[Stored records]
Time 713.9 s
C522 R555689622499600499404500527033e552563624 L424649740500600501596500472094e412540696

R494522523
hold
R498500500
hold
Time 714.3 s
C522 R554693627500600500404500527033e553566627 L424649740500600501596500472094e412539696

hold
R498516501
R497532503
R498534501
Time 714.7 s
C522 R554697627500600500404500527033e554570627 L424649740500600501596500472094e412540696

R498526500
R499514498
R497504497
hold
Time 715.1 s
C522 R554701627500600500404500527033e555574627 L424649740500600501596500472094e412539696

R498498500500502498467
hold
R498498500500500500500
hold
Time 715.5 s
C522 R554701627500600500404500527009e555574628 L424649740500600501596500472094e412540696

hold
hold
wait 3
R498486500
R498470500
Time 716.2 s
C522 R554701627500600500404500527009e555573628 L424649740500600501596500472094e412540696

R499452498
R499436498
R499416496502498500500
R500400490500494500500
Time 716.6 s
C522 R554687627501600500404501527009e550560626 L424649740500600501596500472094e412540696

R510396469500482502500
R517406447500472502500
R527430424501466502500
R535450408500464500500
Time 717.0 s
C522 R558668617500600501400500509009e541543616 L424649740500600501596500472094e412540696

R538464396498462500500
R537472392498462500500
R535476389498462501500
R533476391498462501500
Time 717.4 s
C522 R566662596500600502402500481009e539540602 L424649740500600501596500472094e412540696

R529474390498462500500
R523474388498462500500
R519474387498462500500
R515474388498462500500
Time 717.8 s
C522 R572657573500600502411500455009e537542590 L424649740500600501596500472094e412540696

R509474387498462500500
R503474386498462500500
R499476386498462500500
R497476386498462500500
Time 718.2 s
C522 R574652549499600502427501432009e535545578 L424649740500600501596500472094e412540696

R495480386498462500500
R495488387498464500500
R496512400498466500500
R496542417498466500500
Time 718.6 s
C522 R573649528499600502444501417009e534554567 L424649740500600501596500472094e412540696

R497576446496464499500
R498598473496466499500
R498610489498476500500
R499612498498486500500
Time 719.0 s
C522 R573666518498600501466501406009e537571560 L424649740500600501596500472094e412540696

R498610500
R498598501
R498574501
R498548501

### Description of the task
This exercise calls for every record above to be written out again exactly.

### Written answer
Time 713.9 s
C522 R555689622499600499404500527033e552563624 L424649740500600501596500472094e412540696

R494522523
hold
R498500500
hold
Time 714.3 s
C522 R554693627500600500404500527033e553566627 L424649740500600501596500472094e412539696

hold
R498516501
R497532503
R498534501
Time 714.7 s
C522 R554697627500600500404500527033e554570627 L424649740500600501596500472094e412540696

R498526500
R499514498
R497504497
hold
Time 715.1 s
C522 R554701627500600500404500527033e555574627 L424649740500600501596500472094e412539696

R498498500500502498467
hold
R498498500500500500500
hold
Time 715.5 s
C522 R554701627500600500404500527009e555574628 L424649740500600501596500472094e412540696

hold
hold
wait 3
R498486500
R498470500
Time 716.2 s
C522 R554701627500600500404500527009e555573628 L424649740500600501596500472094e412540696

R499452498
R499436498
R499416496502498500500
R500400490500494500500
Time 716.6 s
C522 R554687627501600500404501527009e550560626 L424649740500600501596500472094e412540696

R510396469500482502500
R517406447500472502500
R527430424501466502500
R535450408500464500500
Time 717.0 s
C522 R558668617500600501400500509009e541543616 L424649740500600501596500472094e412540696

R538464396498462500500
R537472392498462500500
R535476389498462501500
R533476391498462501500
Time 717.4 s
C522 R566662596500600502402500481009e539540602 L424649740500600501596500472094e412540696

R529474390498462500500
R523474388498462500500
R519474387498462500500
R515474388498462500500
Time 717.8 s
C522 R572657573500600502411500455009e537542590 L424649740500600501596500472094e412540696

R509474387498462500500
R503474386498462500500
R499476386498462500500
R497476386498462500500
Time 718.2 s
C522 R574652549499600502427501432009e535545578 L424649740500600501596500472094e412540696

R495480386498462500500
R495488387498464500500
R496512400498466500500
R496542417498466500500
Time 718.6 s
C522 R573649528499600502444501417009e534554567 L424649740500600501596500472094e412540696

R497576446496464499500
R498598473496466499500
R498610489498476500500
R499612498498486500500
Time 719.0 s
C522 R573666518498600501466501406009e537571560 L424649740500600501596500472094e412540696

R498610500
R498598501
R498574501
R498548501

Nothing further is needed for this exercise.